Peter Denning asks "Have some computer people become unduly eager to
accept the blame when there is a mishap in a system that contains a
computer?"   If the answer is yes, one cause may be an eagerness to
demonstrate to the public that the machines are not perfect.

Others once thought of the computer as infallible but have come to realize
it is only as good as the people who build it, program it, and feed it data.
When something (or someone, for that matter) once put on a pedestal falls
off, there is a very human tendency to be more harsh towards that thing than
something never put on a pedestal.  We may be seeing some of this in
"journalists [becoming] unduly accustomed to fingering the computer for
every mishap" (although I suspect it's not just journalists who do this!)

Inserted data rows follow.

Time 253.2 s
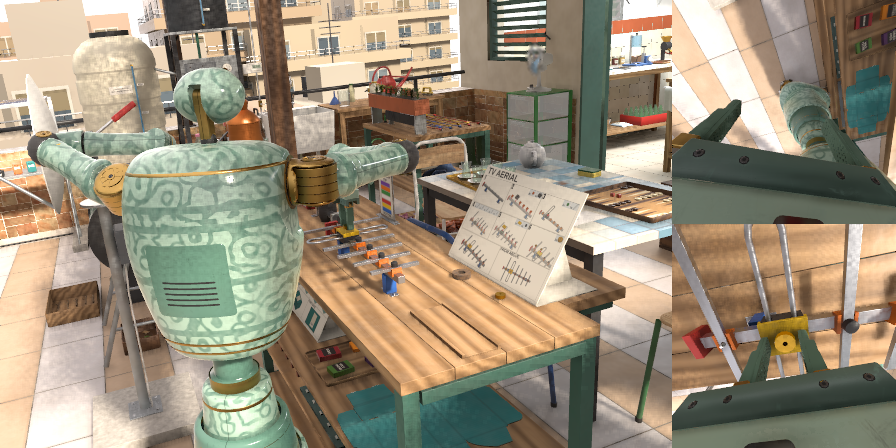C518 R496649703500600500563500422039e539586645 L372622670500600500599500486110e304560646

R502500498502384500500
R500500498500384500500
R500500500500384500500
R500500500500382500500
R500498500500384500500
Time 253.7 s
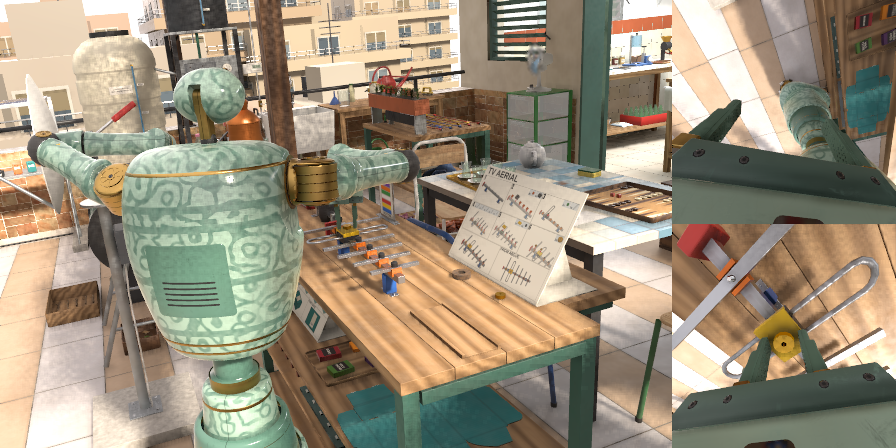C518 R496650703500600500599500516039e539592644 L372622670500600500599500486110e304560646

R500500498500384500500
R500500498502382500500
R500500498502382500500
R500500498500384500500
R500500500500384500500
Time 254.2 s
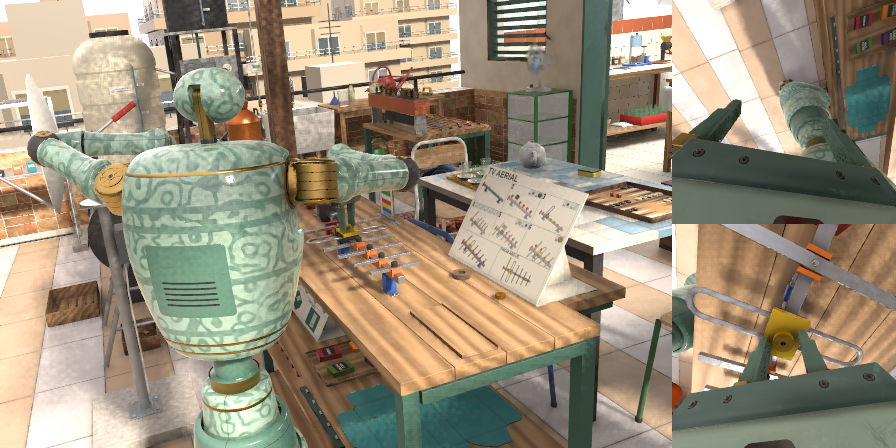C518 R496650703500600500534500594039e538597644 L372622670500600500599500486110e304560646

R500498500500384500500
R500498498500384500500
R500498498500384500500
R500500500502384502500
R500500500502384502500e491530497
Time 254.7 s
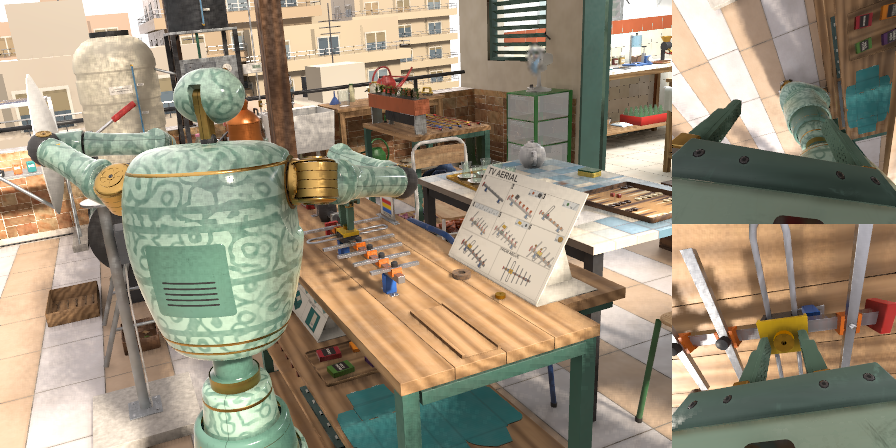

There's also a third tendency at work here -- it's a lot easier to blame
someone whom you don't have to look in the eye.  With a human, you would
have to (say, when you were firing him, when you were prosecuting him, or so
forth.)  Also, a human can strike back verbally or nonverbally.  A computer
can do none of these things, and best of all you don't have to think about
its feelings when you chastise it.  Maybe that's part of it too.

Matt Bishop


At last, a way to reduce [net]news traffic

Matthew P Wiener <weemba@brahms.Berkeley.EDU>
Wed, 12 Nov 86 14:41:03 PST
Newsgroups: net.news
From: jerry@oliveb.UUCP <Jerry Aguirre, Olivetti ATC; Cupertino, Ca >
Date: 11 Nov 86 17:39:44 GMT

Most of you are probably aware that there was a premature posting of
newsgroup messages for all the proposed newsgroup renamings.  This caused
many (if not most) sites to exceed the maximum allowed number of newsgroups
in their active files.  Some sites are still recovering from this problem.

It is interesting to note that the volume of news articles for last week
was less than half what it was for the previous week.

    Oct 27 11:48 to Nov 1 23:58 6,755 articles
    Nov 1 23:59 to Nov 10 15:15 3,102 articles

The reduction in volume gives you some idea of the number of sites that
were blown off the air.

I know it took me a couple of hours to clean up old newsgroups,
recompile news with larger tables, and reprocess the failing batches.
(My news daemon renames and saves batches when rnews exits with an error
status.)  Multiply that times the number of sites on the net and you
probably get many thousands of manhours spent cleaning up.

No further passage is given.